Stephen rose from his chair, putting his book aside.
“Certainly,” he said. “Lead on.”
“Half a moment,” Neville said. “Mr. Holmboe is in my employ. I cannot have him involved in something without my knowledge.”
Mr. Watkins frowned, but did not seem inclined to argue.
“Very well, Sir Neville. If you gentlemen . . .”
Jenny interrupted.
“I’m coming, too,” she said. “Wild horses wouldn’t stop me.”
Mr. Watkins obviously knew when he was beaten. “If your uncle desires your presence,” he said.
Neville knew he’d rather have Jenny under his eye than spend his energy worrying about what ingenious methods she would be devising to satisfy her curiosity.
“I do,” he said firmly. “Come along, Genevieve.”
The use of her formal name was as an adequate reminder to be on her best behavior. Jenny followed demurely, not asking any of the questions that normally would come tumbling out.
Mr.
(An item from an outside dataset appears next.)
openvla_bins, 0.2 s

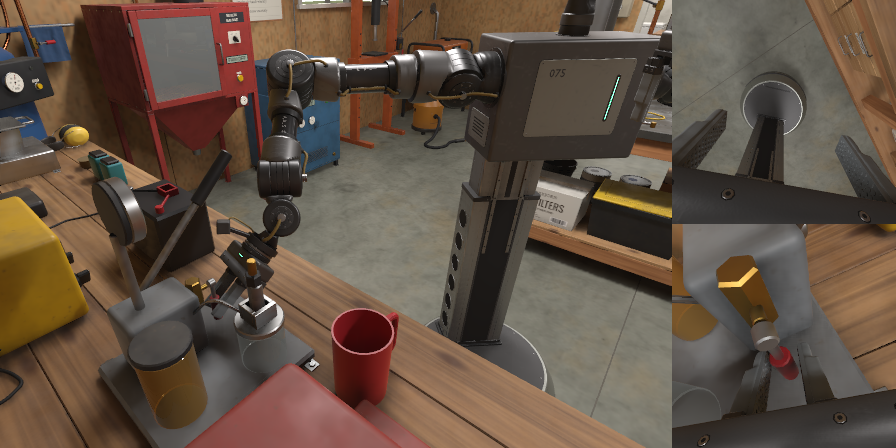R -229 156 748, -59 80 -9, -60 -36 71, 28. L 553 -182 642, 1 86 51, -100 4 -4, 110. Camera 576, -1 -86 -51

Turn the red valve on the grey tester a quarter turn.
Watkins explained the details of the situation, once they were below. “The difficulty is with Colonel and Mrs. Travers. They are waiting in the ship’s library. As the matter is somewhat private, I would rather leave it to them to explain.”
The small library was impossibly crowded. Colonel Travers was bending over his loudly weeping wife, while Mary knelt at her mother’s feet. A servant was setting down a tray with teapot and cups, his expression neutral but his eyes alive with interest. Captain Easthill was just departing, smoothing a scowl of annoyance from his features when he saw the new arrivals.